Yosemite Field Trip Pix…Finally

10 May

San Diego and Yosemite – Finally I have a few images from the yosemite field trip to show.  It has been really hard to find time between prepping for finals and trying to figure out what workshops and seminars i might do over the summer to make up for the loss of all classes to work on these.  There are more shots to work on but I figured it was time to at least get a few shots up to show lest anyone forget that despite the posts that seem to draw the most hits, I really am primarily about being a photographer.  I was tempted to even throw in some shots from previous trips to flesh out this sample but decided that was cheating.  All of these shots were taken between April 28 and May 1, 2011.  And, for the techies among you, all of them were taken with a Canon 1Ds MkII.
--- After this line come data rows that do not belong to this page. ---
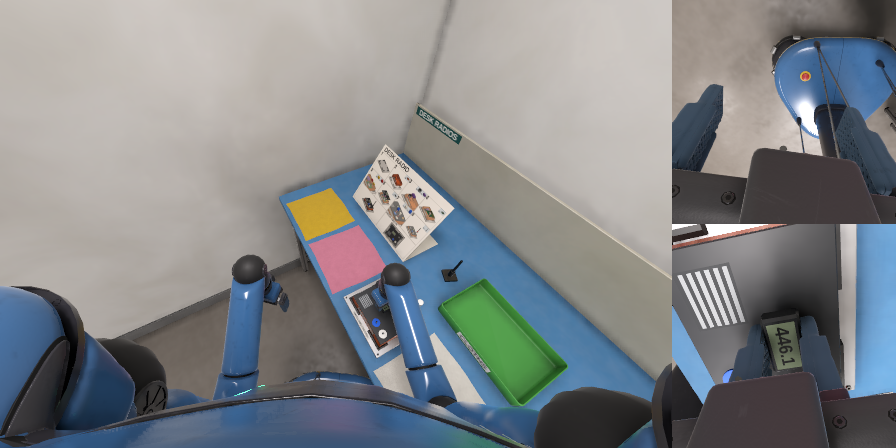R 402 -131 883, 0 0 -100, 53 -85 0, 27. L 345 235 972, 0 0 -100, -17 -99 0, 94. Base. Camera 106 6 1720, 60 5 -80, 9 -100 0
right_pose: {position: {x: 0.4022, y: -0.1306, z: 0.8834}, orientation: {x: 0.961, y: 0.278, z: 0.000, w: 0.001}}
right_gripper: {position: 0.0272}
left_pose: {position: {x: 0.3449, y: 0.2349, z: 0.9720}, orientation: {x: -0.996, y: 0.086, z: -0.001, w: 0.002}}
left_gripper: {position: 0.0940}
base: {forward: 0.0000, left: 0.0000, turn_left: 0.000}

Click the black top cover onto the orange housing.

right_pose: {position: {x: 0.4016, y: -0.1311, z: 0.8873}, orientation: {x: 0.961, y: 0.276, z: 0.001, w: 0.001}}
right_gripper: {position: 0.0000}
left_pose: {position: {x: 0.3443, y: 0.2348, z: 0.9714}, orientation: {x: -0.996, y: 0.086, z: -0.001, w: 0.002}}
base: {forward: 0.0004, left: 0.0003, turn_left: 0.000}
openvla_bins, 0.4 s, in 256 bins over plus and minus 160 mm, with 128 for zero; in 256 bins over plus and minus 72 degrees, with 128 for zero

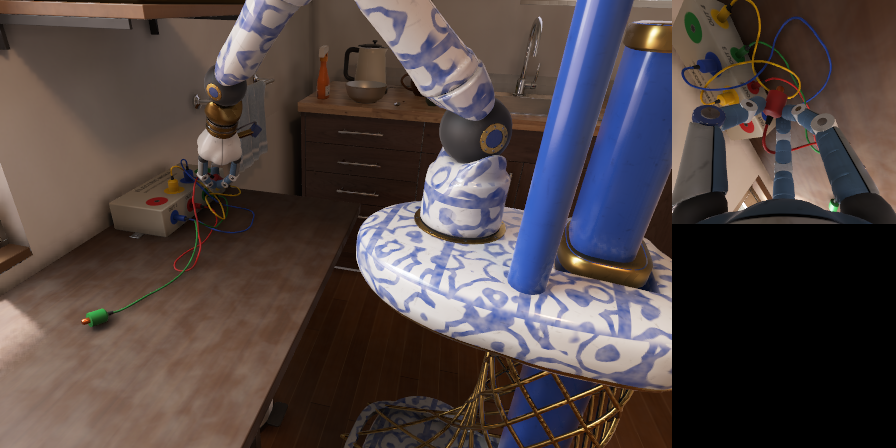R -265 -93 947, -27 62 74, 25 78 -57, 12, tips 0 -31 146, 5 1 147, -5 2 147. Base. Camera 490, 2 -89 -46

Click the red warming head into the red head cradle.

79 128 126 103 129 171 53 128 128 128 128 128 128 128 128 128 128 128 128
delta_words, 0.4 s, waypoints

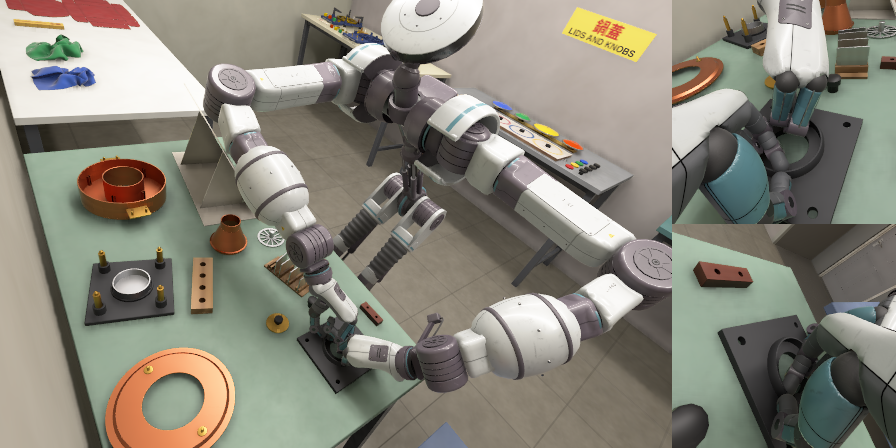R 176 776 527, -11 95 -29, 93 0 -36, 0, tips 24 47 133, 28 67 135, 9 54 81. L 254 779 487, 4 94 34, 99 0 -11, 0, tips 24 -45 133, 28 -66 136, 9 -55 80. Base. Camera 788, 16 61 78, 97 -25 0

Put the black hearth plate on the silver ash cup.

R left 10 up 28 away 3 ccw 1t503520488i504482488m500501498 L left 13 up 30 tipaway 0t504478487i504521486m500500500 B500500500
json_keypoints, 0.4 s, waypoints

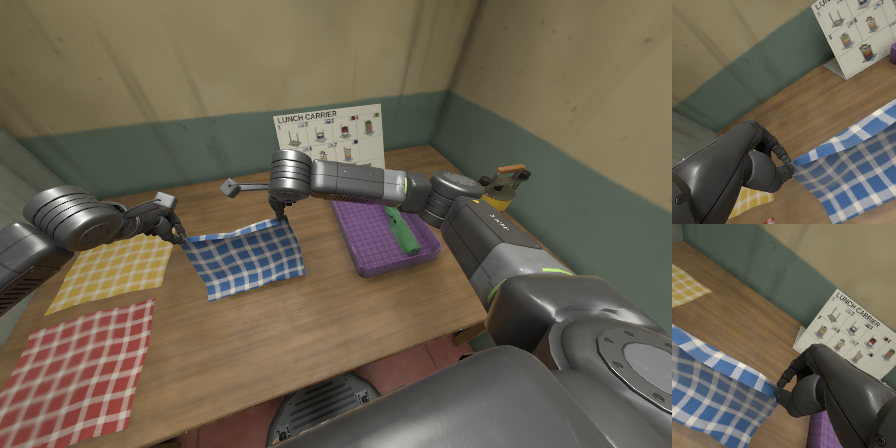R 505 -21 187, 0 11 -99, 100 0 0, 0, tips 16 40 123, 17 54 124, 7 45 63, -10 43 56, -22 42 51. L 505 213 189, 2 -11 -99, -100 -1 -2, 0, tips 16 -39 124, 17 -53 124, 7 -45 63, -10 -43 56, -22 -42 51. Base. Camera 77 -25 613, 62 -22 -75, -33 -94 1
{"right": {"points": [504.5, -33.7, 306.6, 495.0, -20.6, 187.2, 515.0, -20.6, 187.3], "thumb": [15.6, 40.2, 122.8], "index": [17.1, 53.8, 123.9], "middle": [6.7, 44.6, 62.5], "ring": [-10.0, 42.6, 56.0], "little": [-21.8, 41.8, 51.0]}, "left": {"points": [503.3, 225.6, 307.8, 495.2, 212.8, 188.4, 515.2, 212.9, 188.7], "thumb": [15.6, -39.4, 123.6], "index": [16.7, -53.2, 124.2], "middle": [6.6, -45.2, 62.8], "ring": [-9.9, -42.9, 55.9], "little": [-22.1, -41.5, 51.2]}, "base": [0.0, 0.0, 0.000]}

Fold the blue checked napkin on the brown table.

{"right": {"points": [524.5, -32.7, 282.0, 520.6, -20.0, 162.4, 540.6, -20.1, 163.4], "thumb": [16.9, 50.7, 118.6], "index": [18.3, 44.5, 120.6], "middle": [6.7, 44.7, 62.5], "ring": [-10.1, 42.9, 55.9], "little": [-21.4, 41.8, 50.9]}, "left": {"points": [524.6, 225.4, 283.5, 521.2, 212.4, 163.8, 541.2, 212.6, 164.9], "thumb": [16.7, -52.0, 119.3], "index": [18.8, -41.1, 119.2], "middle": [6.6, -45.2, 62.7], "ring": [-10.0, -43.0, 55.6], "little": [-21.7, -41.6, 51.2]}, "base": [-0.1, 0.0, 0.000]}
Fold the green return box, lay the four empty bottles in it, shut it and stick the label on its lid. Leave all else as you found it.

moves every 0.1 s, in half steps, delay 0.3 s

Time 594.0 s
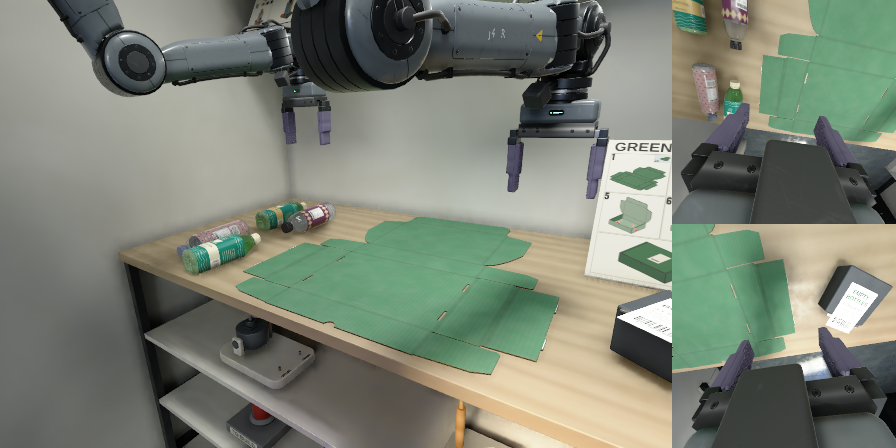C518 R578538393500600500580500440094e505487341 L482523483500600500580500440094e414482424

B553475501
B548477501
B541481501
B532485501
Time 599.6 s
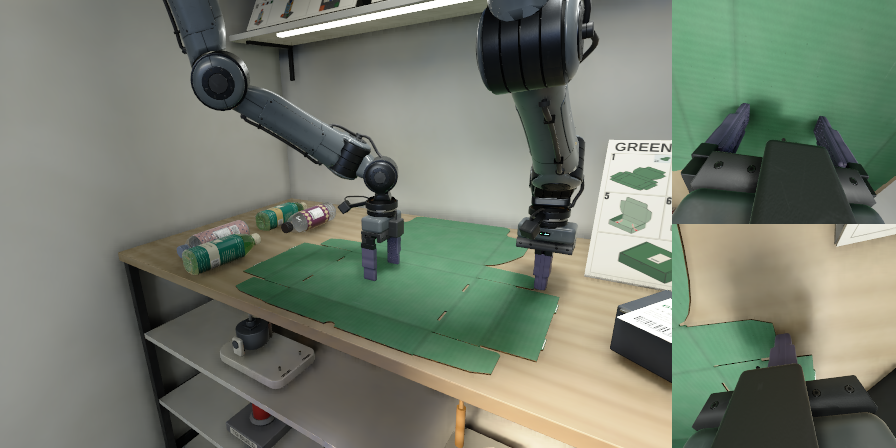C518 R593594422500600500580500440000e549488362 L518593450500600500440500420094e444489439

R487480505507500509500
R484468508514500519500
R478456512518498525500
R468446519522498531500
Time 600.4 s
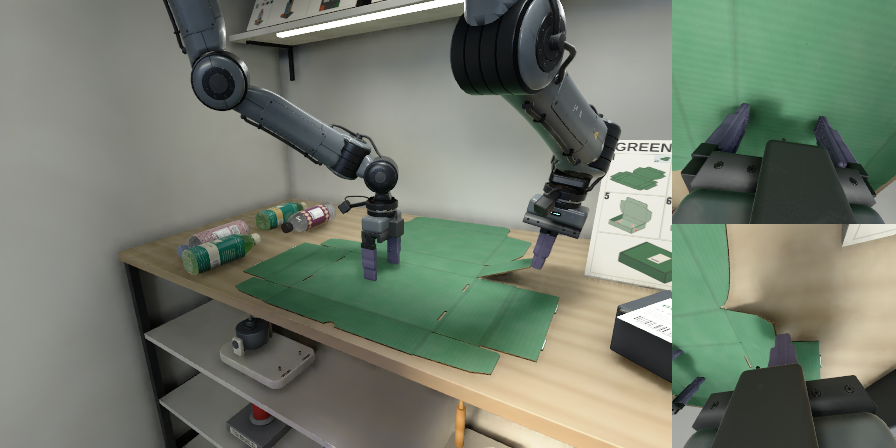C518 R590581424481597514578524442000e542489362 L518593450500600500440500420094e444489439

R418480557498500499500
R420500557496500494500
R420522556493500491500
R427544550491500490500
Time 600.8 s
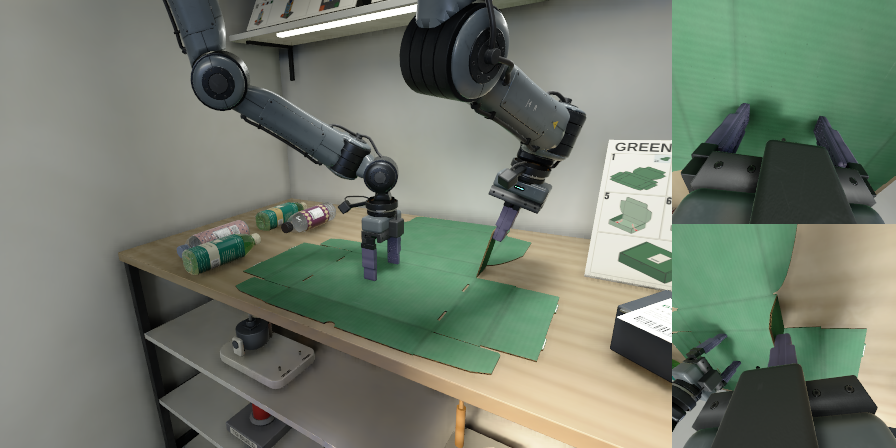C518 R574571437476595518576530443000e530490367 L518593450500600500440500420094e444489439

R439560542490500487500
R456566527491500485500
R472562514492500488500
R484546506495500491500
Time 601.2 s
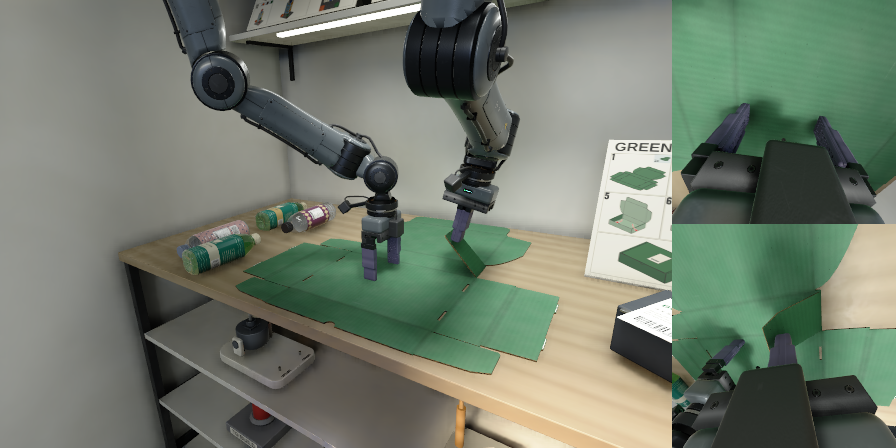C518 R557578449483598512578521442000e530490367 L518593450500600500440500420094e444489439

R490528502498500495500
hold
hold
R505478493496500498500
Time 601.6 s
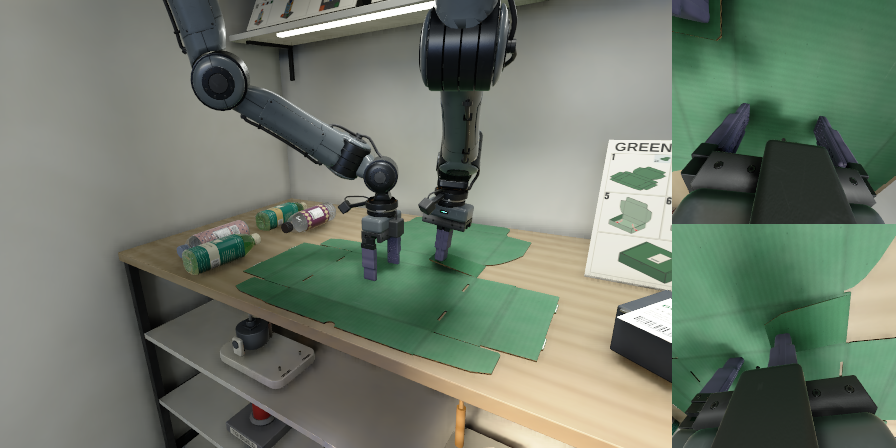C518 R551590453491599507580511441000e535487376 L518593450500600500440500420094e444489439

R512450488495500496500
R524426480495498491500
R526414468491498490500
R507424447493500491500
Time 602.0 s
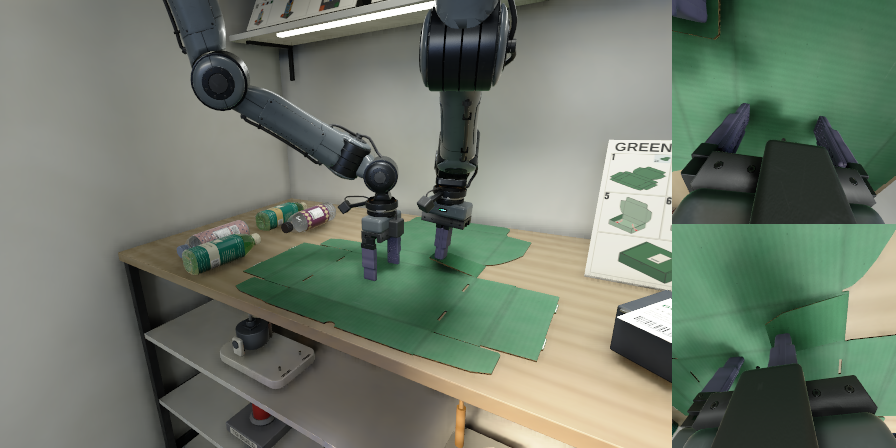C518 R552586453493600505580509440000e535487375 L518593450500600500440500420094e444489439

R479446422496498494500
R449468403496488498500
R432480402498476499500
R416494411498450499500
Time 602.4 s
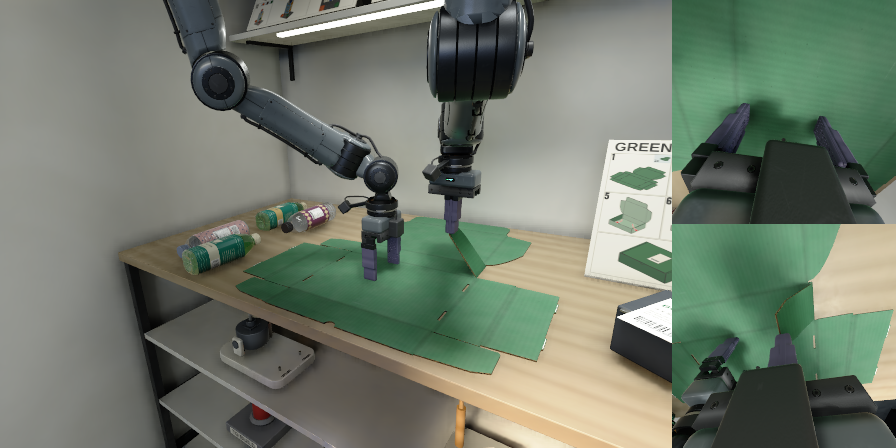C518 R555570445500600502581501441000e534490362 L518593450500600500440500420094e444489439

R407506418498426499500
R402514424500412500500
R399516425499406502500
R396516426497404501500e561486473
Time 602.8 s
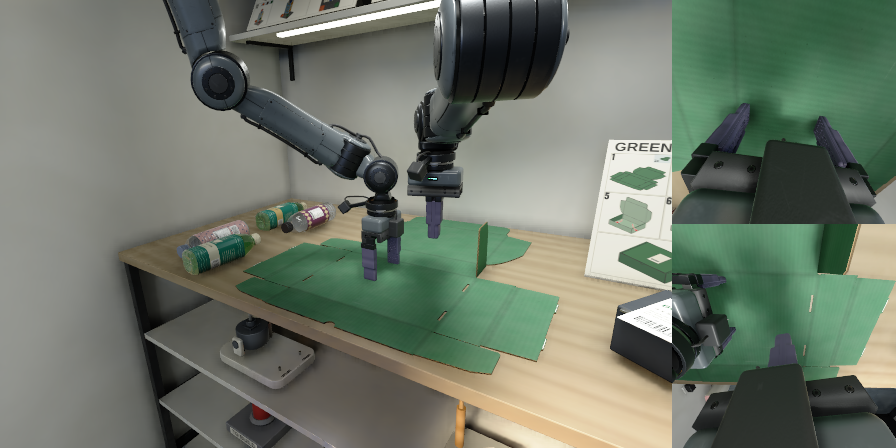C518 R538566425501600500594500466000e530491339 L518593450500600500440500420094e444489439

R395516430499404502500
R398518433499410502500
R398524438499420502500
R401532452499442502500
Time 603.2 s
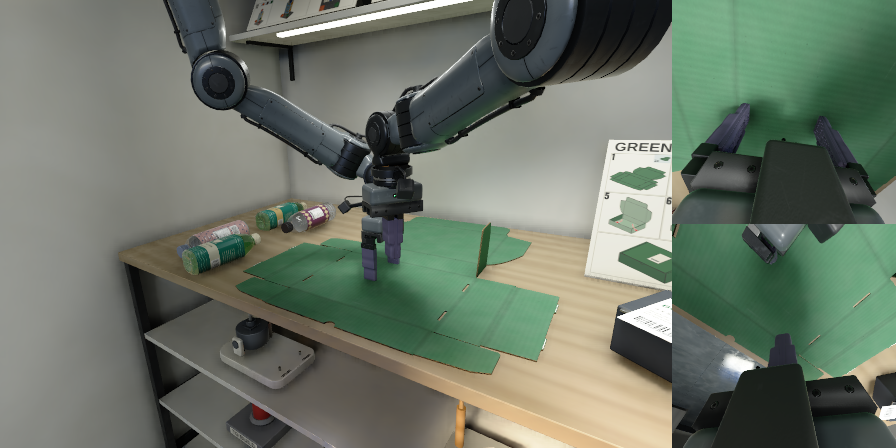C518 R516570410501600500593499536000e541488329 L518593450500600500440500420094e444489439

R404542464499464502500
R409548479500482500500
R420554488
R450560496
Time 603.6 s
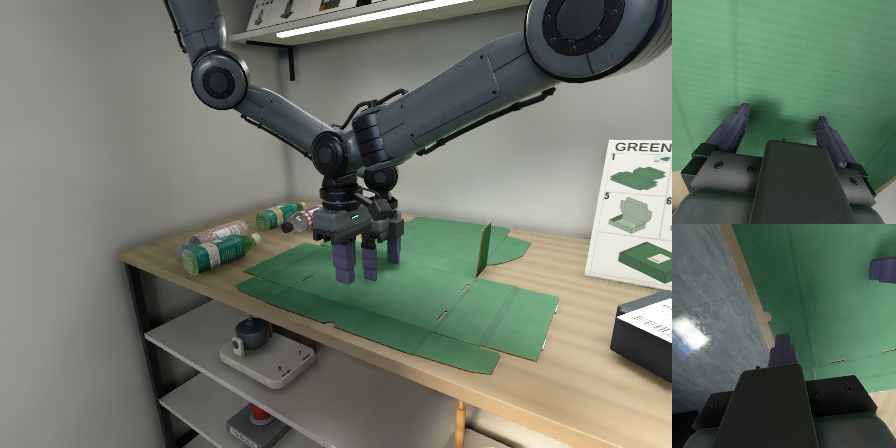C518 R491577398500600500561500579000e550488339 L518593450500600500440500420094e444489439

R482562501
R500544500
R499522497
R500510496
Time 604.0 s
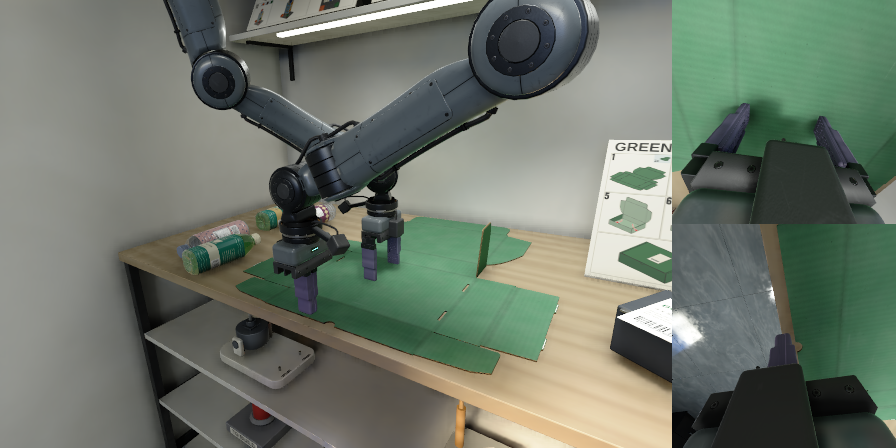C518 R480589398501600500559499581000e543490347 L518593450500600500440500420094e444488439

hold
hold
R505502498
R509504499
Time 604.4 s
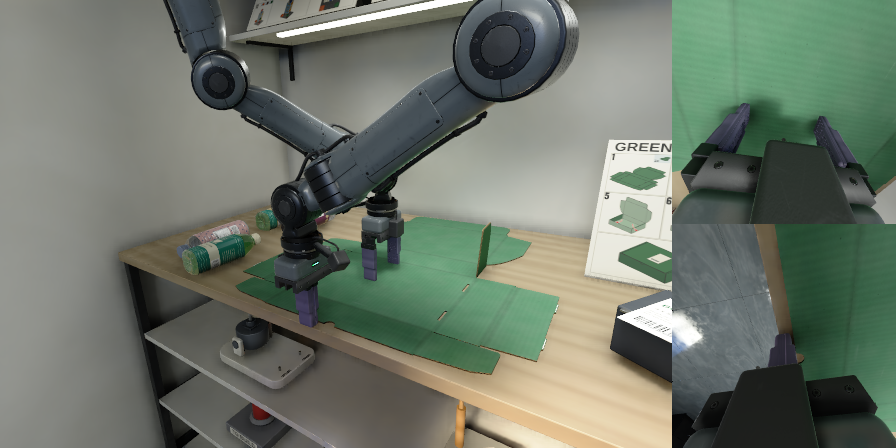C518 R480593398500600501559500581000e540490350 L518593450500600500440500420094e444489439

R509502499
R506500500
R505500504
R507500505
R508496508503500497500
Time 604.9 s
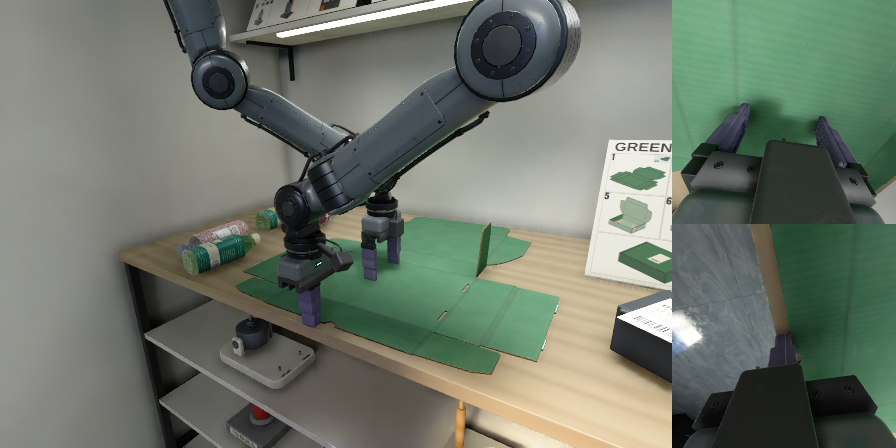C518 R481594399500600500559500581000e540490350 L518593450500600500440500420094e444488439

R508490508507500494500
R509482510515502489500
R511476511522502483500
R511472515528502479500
So with that out of the way, let’s get started…

This is the iconic first view when entering the valley from the south.  It is called “Tunnel View” because it is taken from an overlook at the exit/entrance to a tunnel.  What always amazes me is that looking into the valley it looks like a pristine wilderness and there is no indication that hidden in the trees is a paved road that circles the valley along with camps, lodges, and a good sized village. As you drive down into the valley the first major area is Bridal Veil Falls. You can see it a little to the right of center in the shot above.  Millions of visitors each year take the little trail to its base where they can get absolutely drenched in the mist coming off of the water.  I’ve done that before and decided I did not need to get soaked again for the shot so did it from the valley. As you continue to drive through the valley there are waterfalls all over the place.  Here is an afternoon shot in black and white of the upper Yosemite Falls.

All of the shots above were taken in the afternoon, but mornings are also good, especially just after dawn.  So here are a few at dawn or close to it.  The first is of “Ribbon Falls” near El Capitan.  In this shot the sun was just starting to trace the rock faces.

I know it looks a little off kilter but look at the falls.  The trees are on a slight mound.  Moving the camera only a few steps from where the shot above was taken and with a slight turn to the right is “El Capitan” itself starting to glow through the trees in the dawn light.  There were climbers on it but of course you can’t see them from this distance.  it is about a three day climb so at night you can see the lights from their flashlights as they sleep, roped in to the lines.

Still early in the morning but waiting until the light has come down the face of “The Sentinels” this shot was taken across a temporary pond flooded by runoff.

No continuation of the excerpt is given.